AutoGPT: Does it Live up to the Hype?
I was working out an outline for a proof of concept: how to generate vulnerability remediation content for certain situations. A close friend and former colleague turned me on to AutoGPT.
I built it that weekend and at first: I thought I was hooked.
Look at this demo. Who wouldn't be hooked? I suggest you pause to view it.
For the best experience, maximize the video and change the playback speed to 50% so you can read and understand what is happening.
If you get it, you get it. I know my former fellow BigFixers, HCLites, and IBMers will catch on immediately.
If you don't understand what is happening: AutoGPT is extrapolating on goals and spawning commands without additional instruction. If you were to generate similar output with ChatGPT you'd have to send a long series of chained prompts - and that's not even considering the fact that ChatGPT can't browse the web for you - at least not just yet (at the time of this blog post ChatGPT does have a browser mode that is currently in Alpha).
The First Test for AutoGPT
My first test: to recreate some of the output from the Demo video.

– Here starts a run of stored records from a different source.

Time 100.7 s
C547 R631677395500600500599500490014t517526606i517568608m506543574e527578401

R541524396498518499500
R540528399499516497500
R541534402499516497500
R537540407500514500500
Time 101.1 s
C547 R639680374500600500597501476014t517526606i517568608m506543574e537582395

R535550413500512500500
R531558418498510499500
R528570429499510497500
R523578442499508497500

I told AutoGPT that it's role was to be a BigFix_Expert-AI, that it knew everything about creating custom content and that it loved to blog about the subject.
It's goals:
Grow a LinkedIn following by creating ten interesting and valuable post content.

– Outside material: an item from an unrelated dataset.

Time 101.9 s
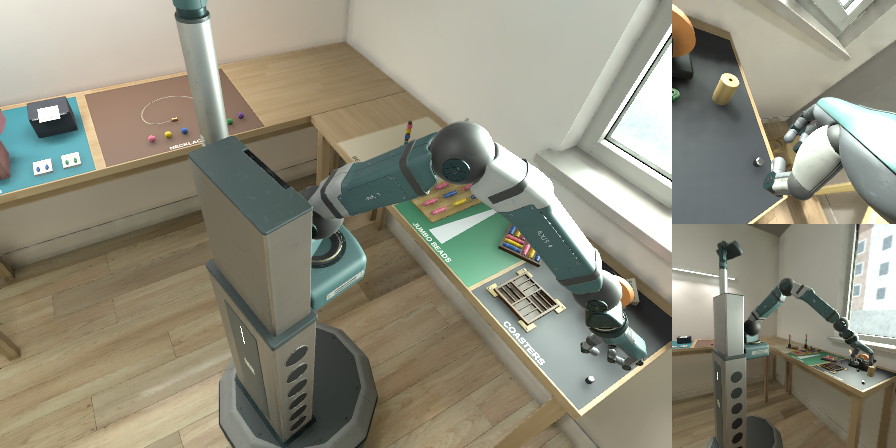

Grow it's blog audience with ten valuable articles going deep in to how it authored unique and useful BigFix content.
Ensure that all content is fresh, not referring to BigFix versions 9.x and older, and only looking for content opportunities from the past six months (i.e. don't solve a forum.bigfix.com problem from earlier than Fall 2022).
The outcome:
It started off really well. It decided that it needed to research forum.bigfix.com and it looked at Substack posts, LinkedIn posts, and it reviewed the BigFix documentation on HCL's website.

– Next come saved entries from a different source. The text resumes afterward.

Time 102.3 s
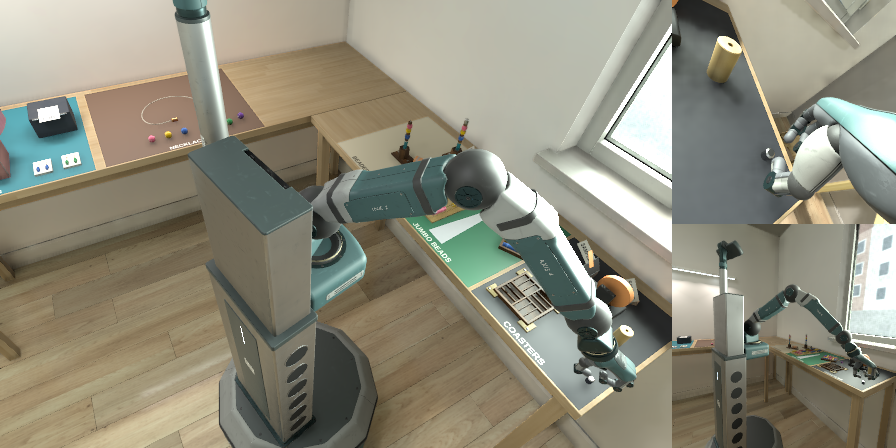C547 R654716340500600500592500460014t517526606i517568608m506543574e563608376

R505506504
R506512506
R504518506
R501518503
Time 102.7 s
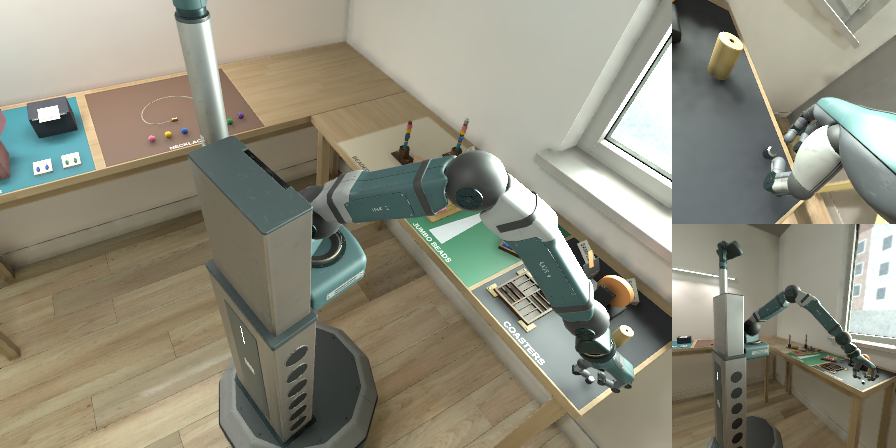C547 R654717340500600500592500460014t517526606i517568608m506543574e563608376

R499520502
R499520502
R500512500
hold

It attempted (and failed) to clone the BigFix Developer Git Hub repo, so I pulled it to a local folder that AutoGPT could write to (note that I didn't do this in Docker because previous AutoGPT attempts crashed and burned, which caused the Docker environment to vaporize so I couldn't review any files left behind).
The net: AutoGPT did pen a few blog posts but it took 10 hours (and about $1.35 in GPT tokens) and the posts were unremarkable. I've gotten much better content with a few well crafted chain prompts in ChatGPT 3.5.
What IS remarkable is the fact that AutoGPT didn't learn from any of its activities.
It tried and failed to clone the BigFix Developer repo 20 times, despite me reminding it that it was already locally cloned.